Even to embark on that disastrous episode at Port St Martin.’
‘So that was why you were in France,’ she murmured at the end. ‘Noir had promised to negotiate the handing over of the girl.’
‘Yes. And what a débâcle that turned out to be. Noir played with me, luring me to meet him, only to rob me and have me set upon by club-wielding brigands. A sharp warning for the future, I surmise. The bullet in the arm was not to kill, but to warn.’ He laughed, a harsh sound in the quiet room. ‘I admit I was disastrously naïve in going there and expecting to bring the girl back safely with no violent confrontation. What had I expected to achieve on my own? I was not even certain that she was there with Noir. It was an appalling mistake on my part. But now Noir has raised the stakes and I dare not refuse.’
‘I can see why you have no choice but to go along with the demands.’
‘Not if there is any chance of the girl being Marcus’s widow. If I did nothing and she was abandoned or used by Noir as he threatens—then the responsibility for the loss of Marcus’s widow and child would be on my head.’ He surged to his feet again, striding away from Harriette, but she could hear the raw emotion in his voice. ‘I could not bear it. Losing Marcus was bad enough. I couldn’t lose this young woman and her child if there was the least chance of their being Marcus’s genuine wife and son.’
Flooded with compassion for him, Harriette still chose to play devil’s advocate. ‘It could be that you are being played, a trout on a line, because Jean-Jacques Noir knows you to be rich enough to bleed and honourable enough to rise to the bait.’
‘Do you think I have not told myself that? I know all the arguments that he is merely a rogue whom I should
consign to the devil.’ Disgust lay heavily on Luke’s tongue. He turned his head to look at Harriette and added simply. ‘I can’t ignore his threats and possibly condemn an innocent young woman to a life of whoring and menace.’
‘No,’ she admitted softly. ‘Of course you can’t.’ He had too much honour, as she had always known in her heart. Too much care for those he loved. Harriette folded the letter carefully and placed it on the table with the miniature. ‘Why have you told me this? Why have you told me the truth now?’
‘The letter that you read. Noir sent to inform me that I could make a deal for the woman at Port St Villets. But since then I have had news from Captain Henri who has fulfilled our agreement admirably. That Noir is not in Port Les Villets, but at this moment he is staying at the inn, Les Poissons Rouges in Port St Martin.’
‘Port St Martin. Ah…I begin to see.’
‘I can only presume that it is an ambush, sending me to the wrong place, to strip the gold from me when he has no intention of handing over the woman who is being kept elsewhere under some form of restraint. If I could get to Port St Martin without drawing attention to myself…’

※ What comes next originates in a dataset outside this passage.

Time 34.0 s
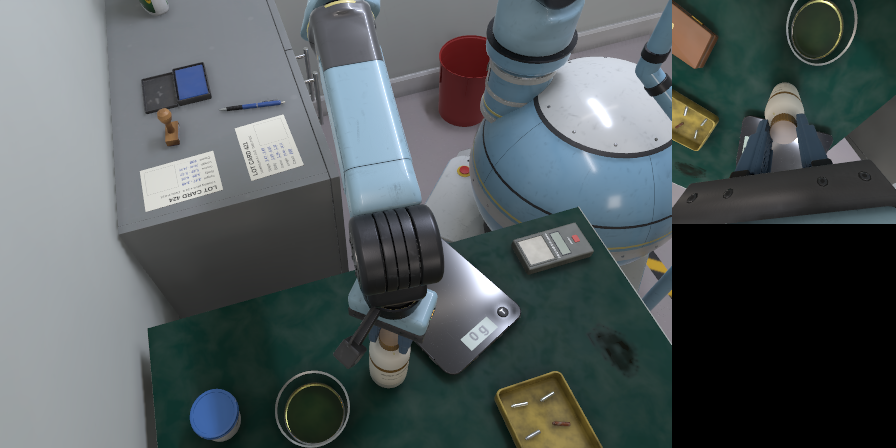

Harriette finished the line of thought for him. ‘And I have connections in Port St Martin with Marcel and the smugglers.’
‘Yes.’
‘You need my help.’
‘Yes, I do. Will you help me, Harriette? Will you organise a run in the
Ghost
as a disguise, a cover for my movements? So that I can be in Port St Martin on the night before Noir’s assignation, and Noir will suspect nothing. If it comes to Noir’s ears that there’s a contraband run, well, he’s unlikely to make a connection with me.’